Proponents of unmanned mobile equipment usually base the technology’s mission on saving lives, whether of hostages or police. Indeed, the SFPD’s statement asserted, “Robots equipped in this manner would only be used to save or prevent further loss of innocent lives.” We have already seen how that plays out in real life.
Police Robots Have Already Killed
American police have already used a robot to deliver lethal force. Dallas PD sent a robot rigged with explosives to kill Micah Johnson back in 2016, ending a standoff after Johnson shot 12 Dallas officers, killing five. A grand jury cleared the police of any wrongdoing in that incident, where the police used the ruse of sending the shooter a phone to get the robot close enough. Some of the SFPD’s dozen existing robots are “wheeled bomb-disposal robots with extending arms similar to the one used by Dallas officers in 2016,” according to the Washington Post.
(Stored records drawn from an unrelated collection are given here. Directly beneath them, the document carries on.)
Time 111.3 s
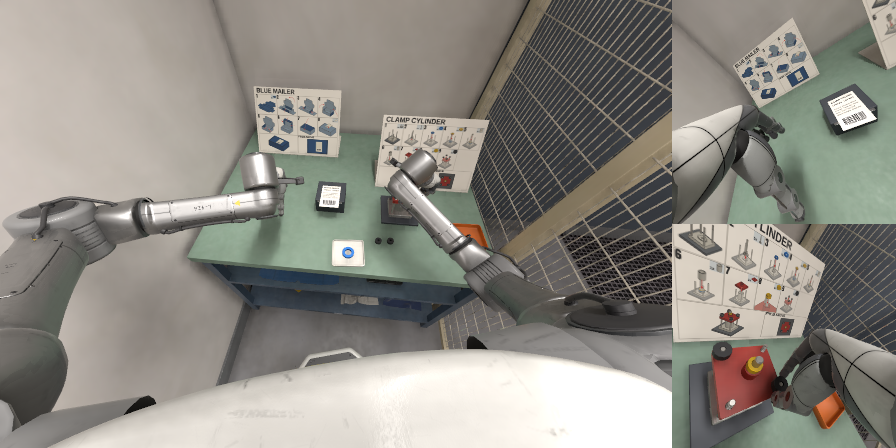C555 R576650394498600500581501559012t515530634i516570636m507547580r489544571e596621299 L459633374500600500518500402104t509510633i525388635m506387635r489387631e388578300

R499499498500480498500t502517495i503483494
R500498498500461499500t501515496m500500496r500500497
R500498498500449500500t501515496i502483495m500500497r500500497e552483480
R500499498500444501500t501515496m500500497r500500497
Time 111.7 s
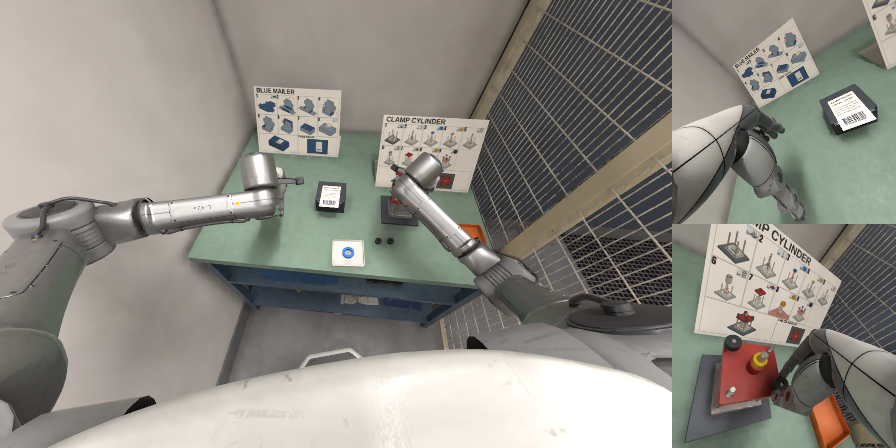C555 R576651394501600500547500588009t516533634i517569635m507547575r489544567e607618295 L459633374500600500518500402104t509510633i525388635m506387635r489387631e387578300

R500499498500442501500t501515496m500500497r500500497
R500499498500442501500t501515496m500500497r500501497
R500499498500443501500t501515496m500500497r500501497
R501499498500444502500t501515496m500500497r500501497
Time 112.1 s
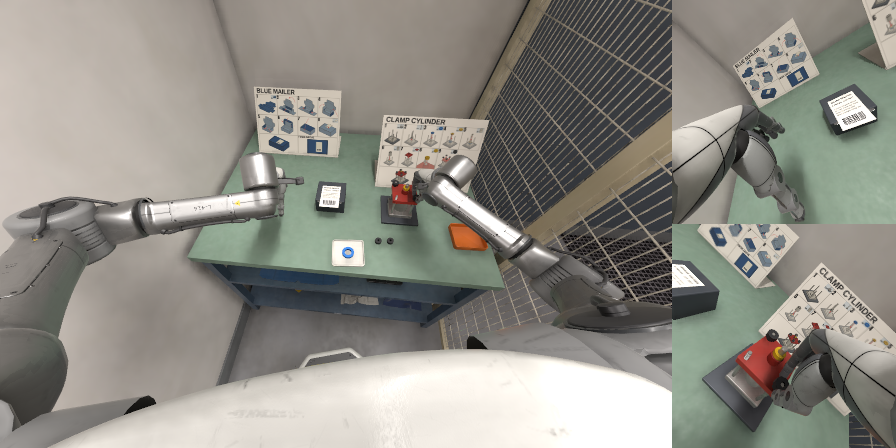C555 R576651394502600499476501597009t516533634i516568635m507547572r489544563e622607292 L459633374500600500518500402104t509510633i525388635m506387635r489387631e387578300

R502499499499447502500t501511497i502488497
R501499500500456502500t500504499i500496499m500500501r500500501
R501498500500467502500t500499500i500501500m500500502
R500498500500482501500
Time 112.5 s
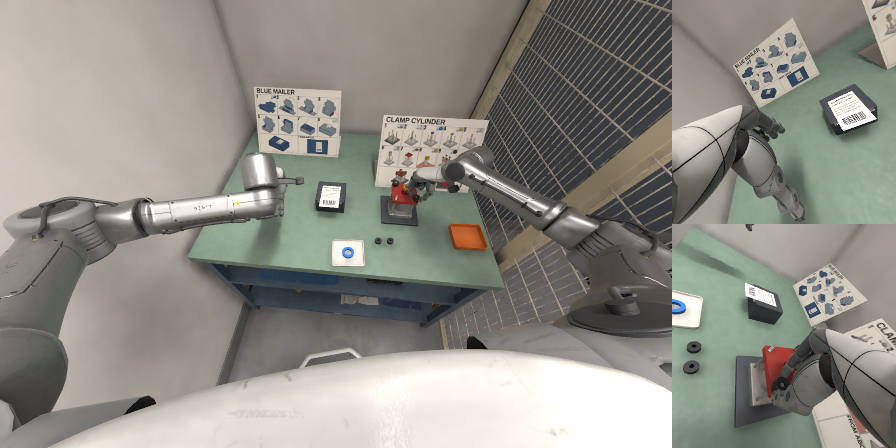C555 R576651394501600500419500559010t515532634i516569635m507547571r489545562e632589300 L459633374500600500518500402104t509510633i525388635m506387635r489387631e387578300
After that 2016 Dallas use of force, UC Davis law professor Elizabeth E. Joh wrote in the New York Times: “And a robot is unlike a gun in that a gun may misfire, but it can’t be hacked. The market for police robots is emerging, but we as a society — and that includes the police — should be wary of any armed police robot that is vulnerable to takeover by third parties. Experience with the security of electronic devices doesn’t inspire confidence: If third parties can hack cars or toy drones, they can certainly hack police robots.”
Cerrudo’s assessment aligns with that warning.
“If I were to deploy these robots, I would make sure that they were built with security in mind and that they have been properly security-audited by experts,” he says. “Failing to do this is exposing the robots to possible cyberattacks that could turn a robot into a dangerous weapon.”